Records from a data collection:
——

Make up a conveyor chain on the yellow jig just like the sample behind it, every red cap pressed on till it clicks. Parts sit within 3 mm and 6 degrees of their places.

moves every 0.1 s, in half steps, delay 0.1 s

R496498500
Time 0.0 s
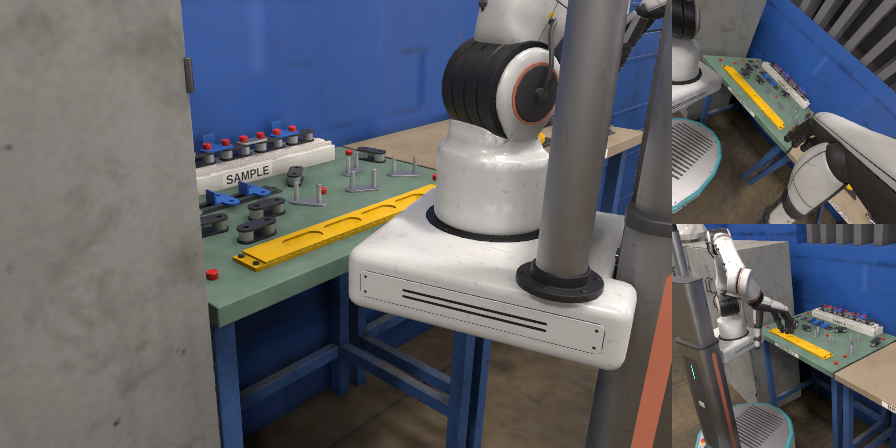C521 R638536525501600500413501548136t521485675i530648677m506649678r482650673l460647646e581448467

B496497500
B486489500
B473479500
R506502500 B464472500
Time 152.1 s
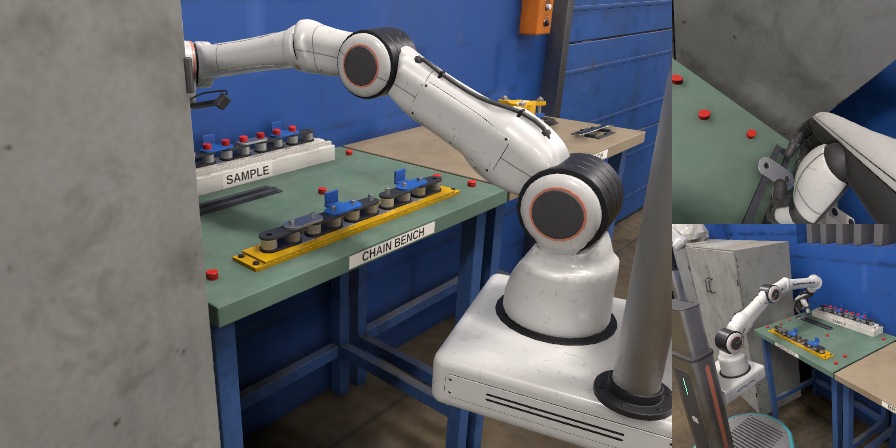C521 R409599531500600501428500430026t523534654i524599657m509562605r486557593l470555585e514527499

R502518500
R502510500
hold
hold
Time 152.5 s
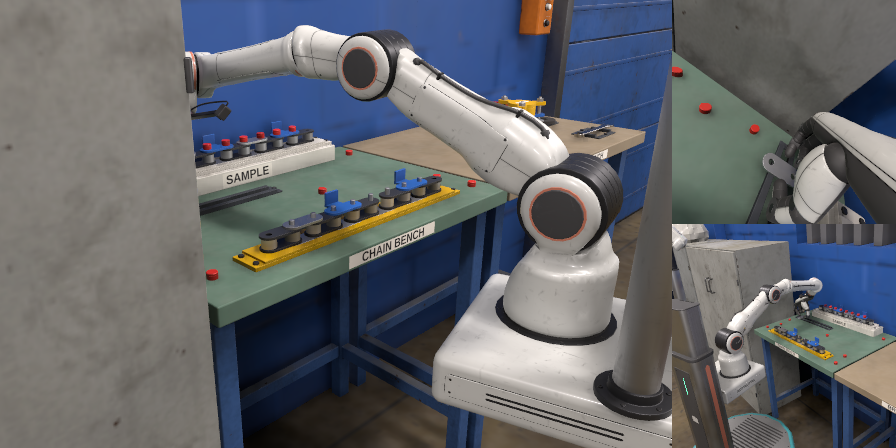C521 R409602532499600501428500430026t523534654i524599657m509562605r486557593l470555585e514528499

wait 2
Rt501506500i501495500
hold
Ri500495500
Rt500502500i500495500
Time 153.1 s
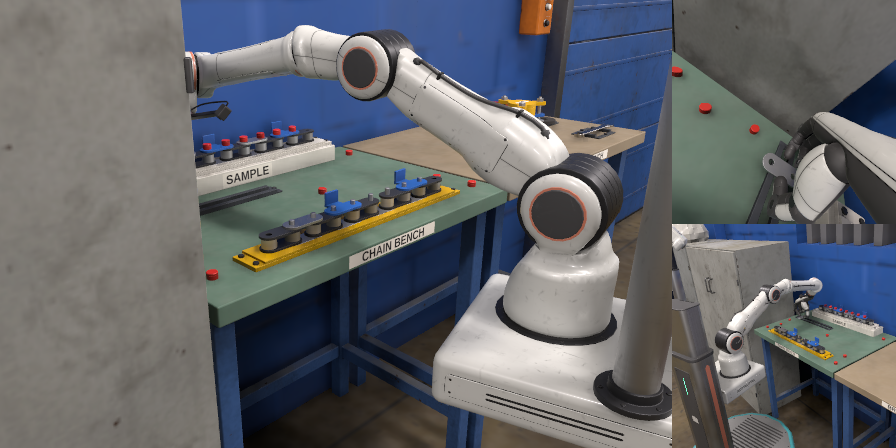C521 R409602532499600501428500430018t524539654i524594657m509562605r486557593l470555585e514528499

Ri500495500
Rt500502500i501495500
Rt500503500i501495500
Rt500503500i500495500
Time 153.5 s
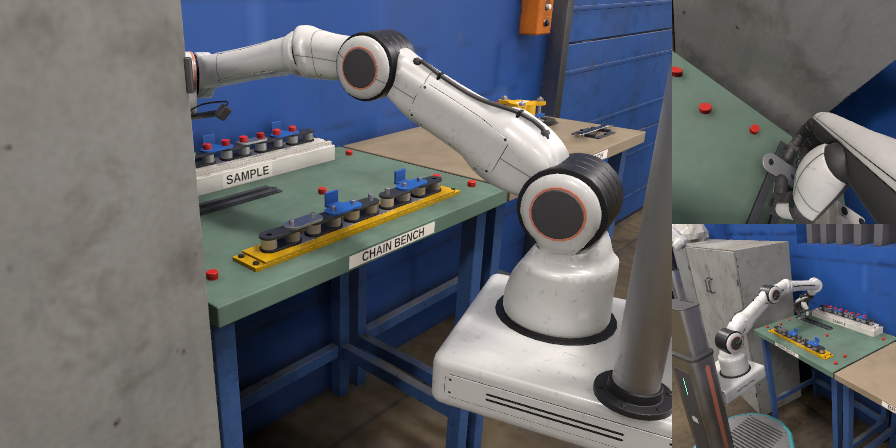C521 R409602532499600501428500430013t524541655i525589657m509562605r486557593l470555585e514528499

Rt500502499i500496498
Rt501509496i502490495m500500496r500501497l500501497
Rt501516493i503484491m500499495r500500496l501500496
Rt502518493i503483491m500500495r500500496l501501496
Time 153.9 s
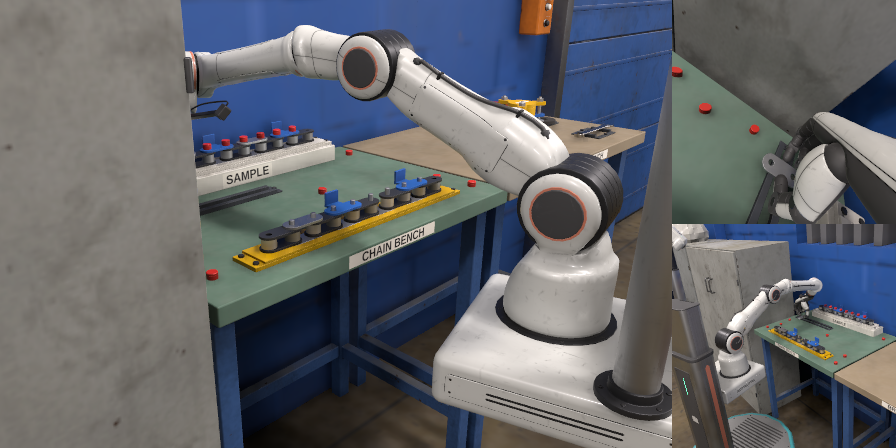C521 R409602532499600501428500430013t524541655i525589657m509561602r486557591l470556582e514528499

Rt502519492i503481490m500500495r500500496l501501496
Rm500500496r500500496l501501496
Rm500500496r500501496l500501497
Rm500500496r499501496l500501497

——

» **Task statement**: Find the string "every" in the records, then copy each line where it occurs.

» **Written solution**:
Make up a conveyor chain on the yellow jig just like the sample behind it, every red cap pressed on till it clicks. Parts sit within 3 mm and 6 degrees of their places.
moves every 0.1 s, in half steps, delay 0.1 s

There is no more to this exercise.